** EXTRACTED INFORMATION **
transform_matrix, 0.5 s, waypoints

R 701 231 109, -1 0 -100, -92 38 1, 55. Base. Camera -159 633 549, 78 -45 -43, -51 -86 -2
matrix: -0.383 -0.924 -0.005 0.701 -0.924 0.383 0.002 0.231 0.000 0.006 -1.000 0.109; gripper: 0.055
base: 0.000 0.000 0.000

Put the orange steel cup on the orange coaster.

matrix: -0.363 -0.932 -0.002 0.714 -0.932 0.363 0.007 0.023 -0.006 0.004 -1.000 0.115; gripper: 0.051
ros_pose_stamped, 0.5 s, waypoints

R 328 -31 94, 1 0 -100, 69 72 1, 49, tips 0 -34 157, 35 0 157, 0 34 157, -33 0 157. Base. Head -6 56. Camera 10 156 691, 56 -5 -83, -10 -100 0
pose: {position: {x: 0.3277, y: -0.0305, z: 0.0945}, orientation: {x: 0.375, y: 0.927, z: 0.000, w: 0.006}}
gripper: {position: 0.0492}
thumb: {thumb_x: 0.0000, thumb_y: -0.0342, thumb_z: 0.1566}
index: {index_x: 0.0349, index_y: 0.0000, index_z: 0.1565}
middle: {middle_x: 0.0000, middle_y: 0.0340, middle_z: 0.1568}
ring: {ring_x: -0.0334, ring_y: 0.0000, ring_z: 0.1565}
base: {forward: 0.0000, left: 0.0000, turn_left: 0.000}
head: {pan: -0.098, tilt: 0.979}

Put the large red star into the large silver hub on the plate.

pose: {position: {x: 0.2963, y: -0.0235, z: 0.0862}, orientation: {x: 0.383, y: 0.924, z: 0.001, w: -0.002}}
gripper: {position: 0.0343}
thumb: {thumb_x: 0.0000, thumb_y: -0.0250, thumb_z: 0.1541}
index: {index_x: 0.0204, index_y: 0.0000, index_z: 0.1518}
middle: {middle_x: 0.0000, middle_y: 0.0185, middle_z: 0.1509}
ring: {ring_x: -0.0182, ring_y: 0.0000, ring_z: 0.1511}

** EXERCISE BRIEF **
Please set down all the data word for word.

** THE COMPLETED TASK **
transform_matrix, 0.5 s, waypoints

R 701 231 109, -1 0 -100, -92 38 1, 55. Base. Camera -159 633 549, 78 -45 -43, -51 -86 -2
matrix: -0.383 -0.924 -0.005 0.701 -0.924 0.383 0.002 0.231 0.000 0.006 -1.000 0.109; gripper: 0.055
base: 0.000 0.000 0.000

Put the orange steel cup on the orange coaster.

matrix: -0.363 -0.932 -0.002 0.714 -0.932 0.363 0.007 0.023 -0.006 0.004 -1.000 0.115; gripper: 0.051
ros_pose_stamped, 0.5 s, waypoints

R 328 -31 94, 1 0 -100, 69 72 1, 49, tips 0 -34 157, 35 0 157, 0 34 157, -33 0 157. Base. Head -6 56. Camera 10 156 691, 56 -5 -83, -10 -100 0
pose: {position: {x: 0.3277, y: -0.0305, z: 0.0945}, orientation: {x: 0.375, y: 0.927, z: 0.000, w: 0.006}}
gripper: {position: 0.0492}
thumb: {thumb_x: 0.0000, thumb_y: -0.0342, thumb_z: 0.1566}
index: {index_x: 0.0349, index_y: 0.0000, index_z: 0.1565}
middle: {middle_x: 0.0000, middle_y: 0.0340, middle_z: 0.1568}
ring: {ring_x: -0.0334, ring_y: 0.0000, ring_z: 0.1565}
base: {forward: 0.0000, left: 0.0000, turn_left: 0.000}
head: {pan: -0.098, tilt: 0.979}

Put the large red star into the large silver hub on the plate.

pose: {position: {x: 0.2963, y: -0.0235, z: 0.0862}, orientation: {x: 0.383, y: 0.924, z: 0.001, w: -0.002}}
gripper: {position: 0.0343}
thumb: {thumb_x: 0.0000, thumb_y: -0.0250, thumb_z: 0.1541}
index: {index_x: 0.0204, index_y: 0.0000, index_z: 0.1518}
middle: {middle_x: 0.0000, middle_y: 0.0185, middle_z: 0.1509}
ring: {ring_x: -0.0182, ring_y: 0.0000, ring_z: 0.1511}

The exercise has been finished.